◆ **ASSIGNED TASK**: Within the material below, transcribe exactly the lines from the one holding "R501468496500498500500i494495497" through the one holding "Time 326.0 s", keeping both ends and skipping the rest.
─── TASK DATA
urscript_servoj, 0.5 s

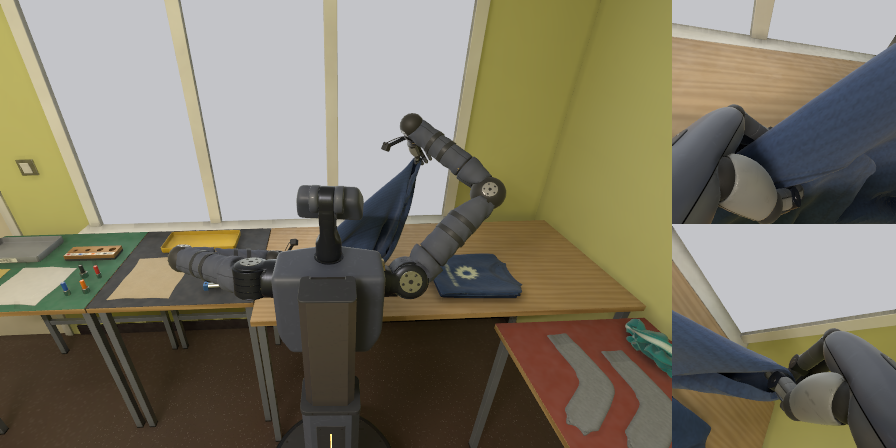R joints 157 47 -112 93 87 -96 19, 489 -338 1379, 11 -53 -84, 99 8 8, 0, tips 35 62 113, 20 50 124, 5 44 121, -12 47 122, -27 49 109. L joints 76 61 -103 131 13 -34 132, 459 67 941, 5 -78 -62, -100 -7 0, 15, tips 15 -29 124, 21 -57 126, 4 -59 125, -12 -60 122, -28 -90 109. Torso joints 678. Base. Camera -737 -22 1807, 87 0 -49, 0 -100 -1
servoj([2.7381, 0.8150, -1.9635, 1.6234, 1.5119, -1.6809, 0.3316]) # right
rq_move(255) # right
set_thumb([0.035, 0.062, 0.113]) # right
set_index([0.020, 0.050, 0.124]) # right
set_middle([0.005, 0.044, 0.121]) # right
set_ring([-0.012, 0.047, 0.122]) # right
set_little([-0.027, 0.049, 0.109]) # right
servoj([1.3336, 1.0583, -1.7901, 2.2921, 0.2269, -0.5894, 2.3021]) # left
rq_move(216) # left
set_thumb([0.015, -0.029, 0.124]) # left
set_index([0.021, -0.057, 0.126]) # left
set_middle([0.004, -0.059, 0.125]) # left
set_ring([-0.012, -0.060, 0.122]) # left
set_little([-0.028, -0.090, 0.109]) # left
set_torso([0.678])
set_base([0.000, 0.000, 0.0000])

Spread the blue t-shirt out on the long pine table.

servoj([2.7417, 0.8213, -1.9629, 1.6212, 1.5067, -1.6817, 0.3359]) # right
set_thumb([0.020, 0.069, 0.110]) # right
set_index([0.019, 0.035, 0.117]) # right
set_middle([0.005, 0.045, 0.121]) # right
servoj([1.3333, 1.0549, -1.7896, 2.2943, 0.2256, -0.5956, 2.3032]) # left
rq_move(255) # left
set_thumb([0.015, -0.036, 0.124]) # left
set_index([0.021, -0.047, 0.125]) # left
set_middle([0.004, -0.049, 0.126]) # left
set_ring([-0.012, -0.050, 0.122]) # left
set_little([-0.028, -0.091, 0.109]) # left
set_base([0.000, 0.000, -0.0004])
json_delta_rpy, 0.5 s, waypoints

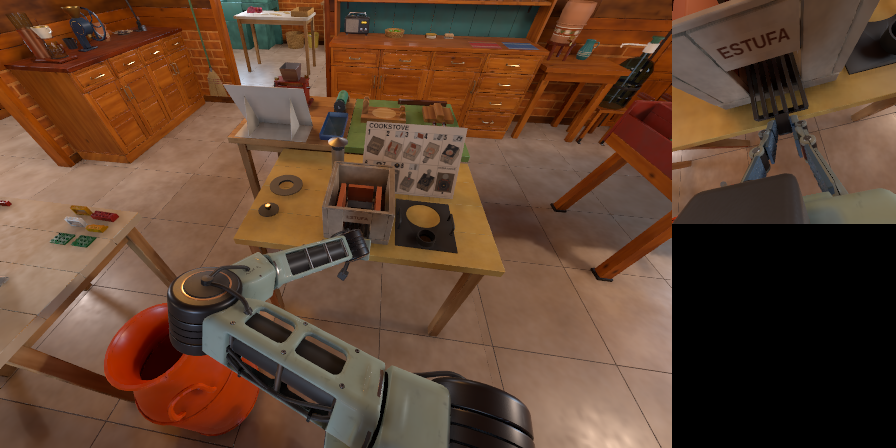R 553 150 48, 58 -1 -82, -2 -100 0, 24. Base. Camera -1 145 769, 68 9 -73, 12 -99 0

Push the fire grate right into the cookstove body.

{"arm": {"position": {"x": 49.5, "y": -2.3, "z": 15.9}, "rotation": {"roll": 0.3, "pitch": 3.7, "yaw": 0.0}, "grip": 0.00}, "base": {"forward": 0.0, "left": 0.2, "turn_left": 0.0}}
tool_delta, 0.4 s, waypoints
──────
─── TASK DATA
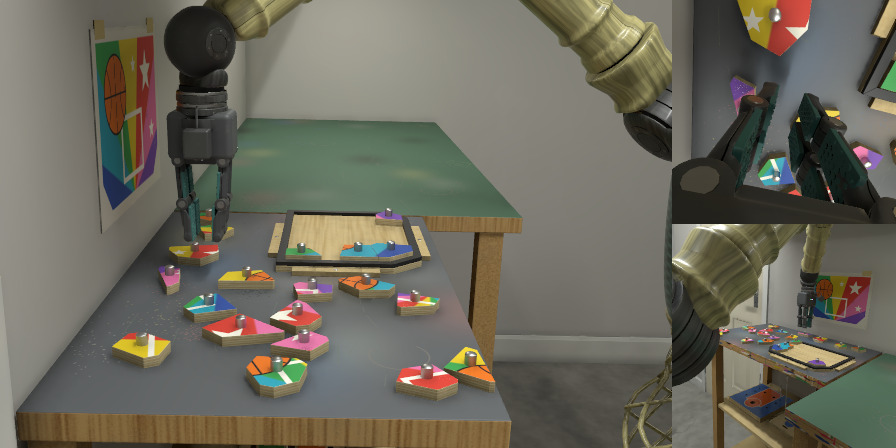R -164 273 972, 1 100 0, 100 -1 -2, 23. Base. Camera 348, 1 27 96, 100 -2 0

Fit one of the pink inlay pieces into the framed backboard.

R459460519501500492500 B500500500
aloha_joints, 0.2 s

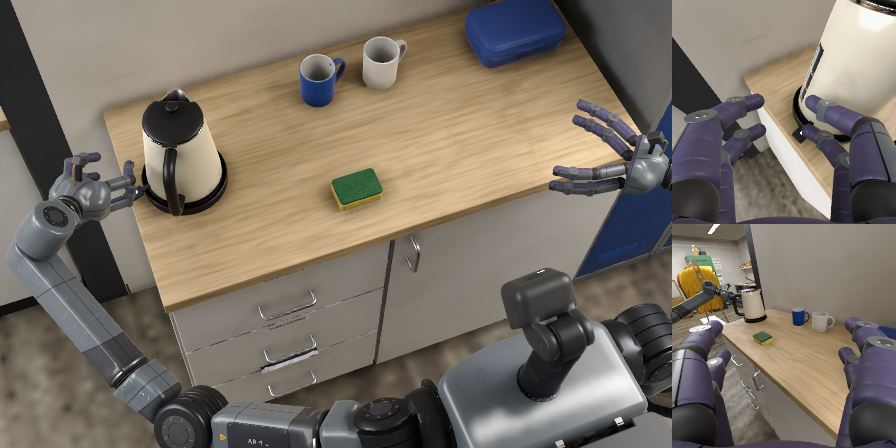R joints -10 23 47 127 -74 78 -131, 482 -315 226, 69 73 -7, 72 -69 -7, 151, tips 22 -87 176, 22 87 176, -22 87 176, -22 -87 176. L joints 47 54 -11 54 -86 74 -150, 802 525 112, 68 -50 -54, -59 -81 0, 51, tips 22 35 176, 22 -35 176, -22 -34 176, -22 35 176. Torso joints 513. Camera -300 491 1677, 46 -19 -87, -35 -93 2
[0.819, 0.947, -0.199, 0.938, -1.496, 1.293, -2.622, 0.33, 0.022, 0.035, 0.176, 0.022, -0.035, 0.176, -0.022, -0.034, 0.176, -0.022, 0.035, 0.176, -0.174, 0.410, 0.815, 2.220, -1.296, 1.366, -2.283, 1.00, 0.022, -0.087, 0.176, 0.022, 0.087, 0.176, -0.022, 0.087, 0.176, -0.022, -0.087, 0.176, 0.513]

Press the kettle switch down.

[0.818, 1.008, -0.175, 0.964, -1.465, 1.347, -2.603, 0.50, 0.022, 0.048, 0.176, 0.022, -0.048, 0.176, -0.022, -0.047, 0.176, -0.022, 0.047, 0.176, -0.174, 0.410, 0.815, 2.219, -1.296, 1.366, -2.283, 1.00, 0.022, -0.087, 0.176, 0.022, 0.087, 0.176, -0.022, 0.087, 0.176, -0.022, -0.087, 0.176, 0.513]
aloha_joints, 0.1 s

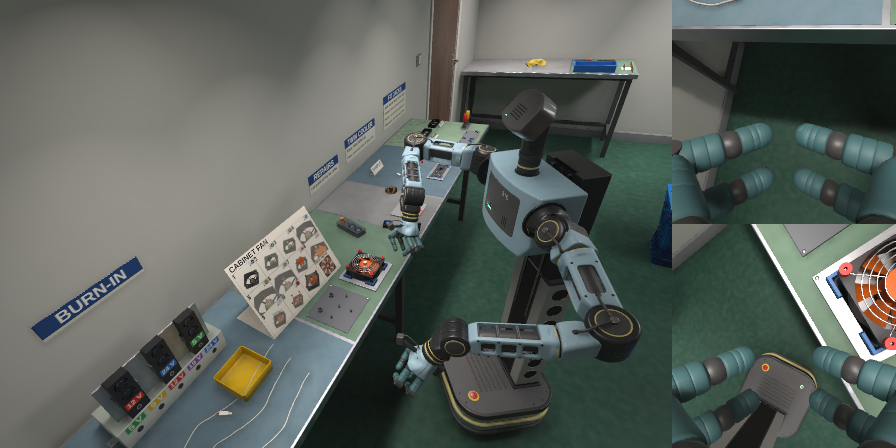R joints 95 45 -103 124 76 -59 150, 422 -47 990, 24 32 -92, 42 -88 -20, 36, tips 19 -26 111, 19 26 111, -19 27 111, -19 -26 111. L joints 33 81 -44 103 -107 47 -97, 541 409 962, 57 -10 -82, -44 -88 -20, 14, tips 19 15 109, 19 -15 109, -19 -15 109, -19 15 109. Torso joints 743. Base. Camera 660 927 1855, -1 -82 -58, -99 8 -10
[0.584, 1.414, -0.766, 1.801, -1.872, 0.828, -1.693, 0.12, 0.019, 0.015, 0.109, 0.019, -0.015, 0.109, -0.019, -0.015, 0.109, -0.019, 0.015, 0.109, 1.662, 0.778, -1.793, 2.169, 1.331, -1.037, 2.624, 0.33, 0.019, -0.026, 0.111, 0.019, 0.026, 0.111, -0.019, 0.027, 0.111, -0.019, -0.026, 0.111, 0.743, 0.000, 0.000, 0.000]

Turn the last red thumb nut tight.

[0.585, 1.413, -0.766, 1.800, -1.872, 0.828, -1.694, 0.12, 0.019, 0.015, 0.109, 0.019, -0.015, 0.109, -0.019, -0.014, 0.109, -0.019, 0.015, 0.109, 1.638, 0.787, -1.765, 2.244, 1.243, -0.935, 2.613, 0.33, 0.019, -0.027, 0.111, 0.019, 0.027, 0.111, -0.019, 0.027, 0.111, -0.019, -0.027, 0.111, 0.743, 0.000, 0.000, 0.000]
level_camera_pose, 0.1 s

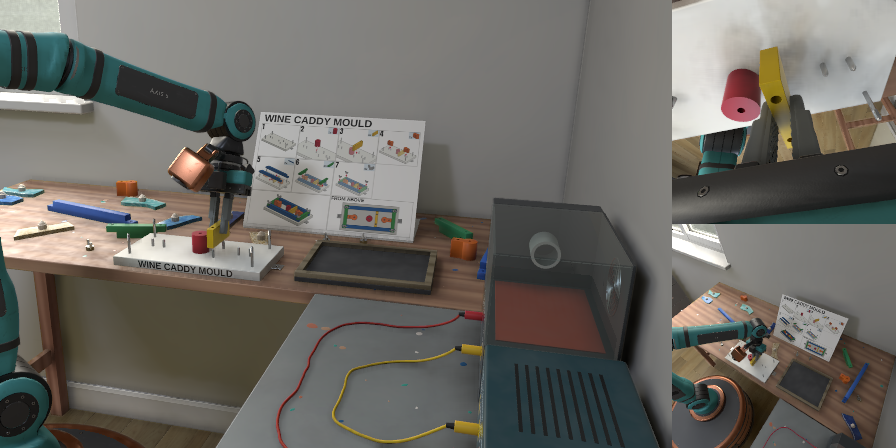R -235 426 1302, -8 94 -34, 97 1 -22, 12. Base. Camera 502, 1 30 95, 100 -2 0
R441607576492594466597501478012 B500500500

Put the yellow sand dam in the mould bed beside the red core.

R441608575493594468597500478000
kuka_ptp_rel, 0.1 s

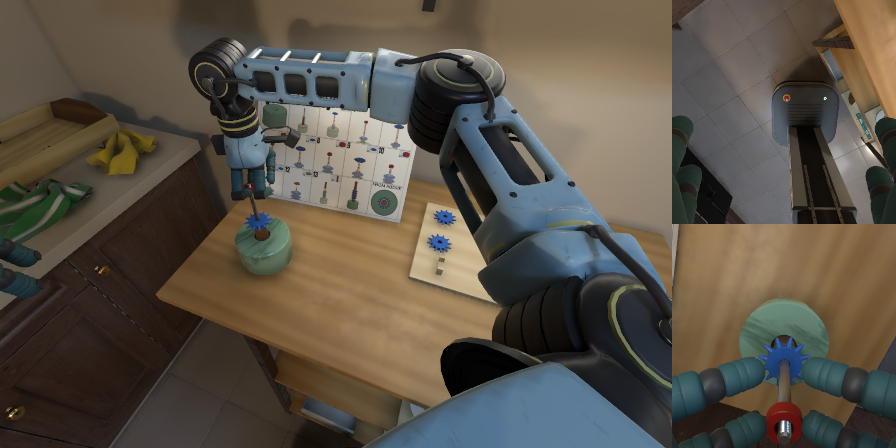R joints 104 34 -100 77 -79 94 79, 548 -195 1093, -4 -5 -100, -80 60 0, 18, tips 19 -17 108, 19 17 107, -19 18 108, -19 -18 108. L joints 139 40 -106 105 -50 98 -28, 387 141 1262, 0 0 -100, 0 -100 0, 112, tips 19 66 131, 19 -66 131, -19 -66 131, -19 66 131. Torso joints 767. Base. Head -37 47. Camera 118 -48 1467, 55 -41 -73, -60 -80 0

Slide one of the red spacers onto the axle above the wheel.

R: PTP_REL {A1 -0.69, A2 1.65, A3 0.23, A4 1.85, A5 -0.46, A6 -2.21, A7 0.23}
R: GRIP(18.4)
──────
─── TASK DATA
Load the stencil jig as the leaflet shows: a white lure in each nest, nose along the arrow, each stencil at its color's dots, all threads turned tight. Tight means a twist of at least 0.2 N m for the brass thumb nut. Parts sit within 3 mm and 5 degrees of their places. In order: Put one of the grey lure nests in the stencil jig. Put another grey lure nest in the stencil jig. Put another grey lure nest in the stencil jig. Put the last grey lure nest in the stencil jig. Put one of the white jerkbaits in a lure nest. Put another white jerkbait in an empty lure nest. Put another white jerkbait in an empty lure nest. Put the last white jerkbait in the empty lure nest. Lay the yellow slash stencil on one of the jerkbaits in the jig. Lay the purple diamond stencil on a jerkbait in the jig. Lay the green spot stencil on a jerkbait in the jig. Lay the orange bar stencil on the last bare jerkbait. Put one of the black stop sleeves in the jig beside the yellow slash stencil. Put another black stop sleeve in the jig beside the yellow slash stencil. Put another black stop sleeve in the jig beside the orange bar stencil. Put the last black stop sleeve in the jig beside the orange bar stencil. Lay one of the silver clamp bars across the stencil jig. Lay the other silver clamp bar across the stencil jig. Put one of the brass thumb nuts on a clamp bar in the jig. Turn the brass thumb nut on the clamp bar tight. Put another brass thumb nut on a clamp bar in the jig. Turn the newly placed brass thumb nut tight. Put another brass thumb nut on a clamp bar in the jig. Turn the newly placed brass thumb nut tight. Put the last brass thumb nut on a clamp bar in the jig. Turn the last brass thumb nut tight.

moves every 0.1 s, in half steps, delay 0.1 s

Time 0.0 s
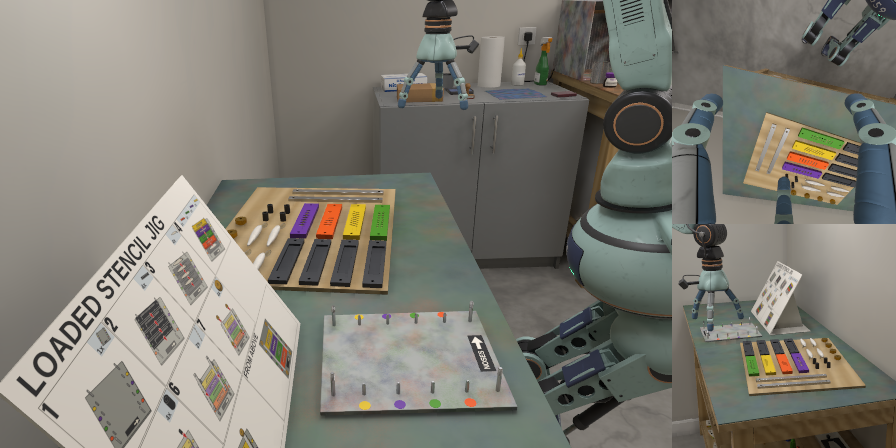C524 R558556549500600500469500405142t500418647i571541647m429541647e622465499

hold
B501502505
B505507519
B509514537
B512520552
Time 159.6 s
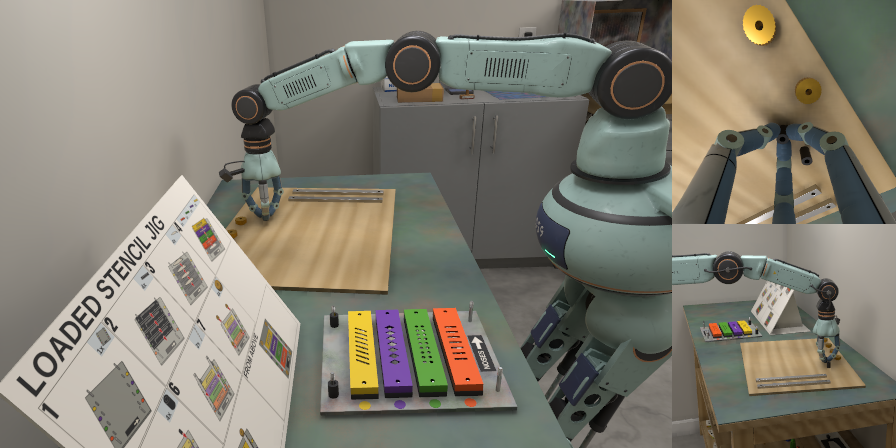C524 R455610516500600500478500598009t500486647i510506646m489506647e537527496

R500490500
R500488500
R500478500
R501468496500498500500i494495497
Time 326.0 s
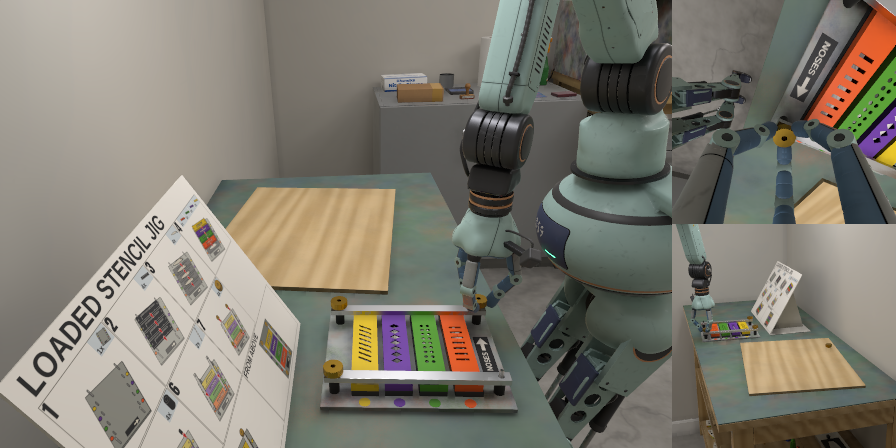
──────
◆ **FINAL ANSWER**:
R501468496500498500500i494495497
Time 326.0 s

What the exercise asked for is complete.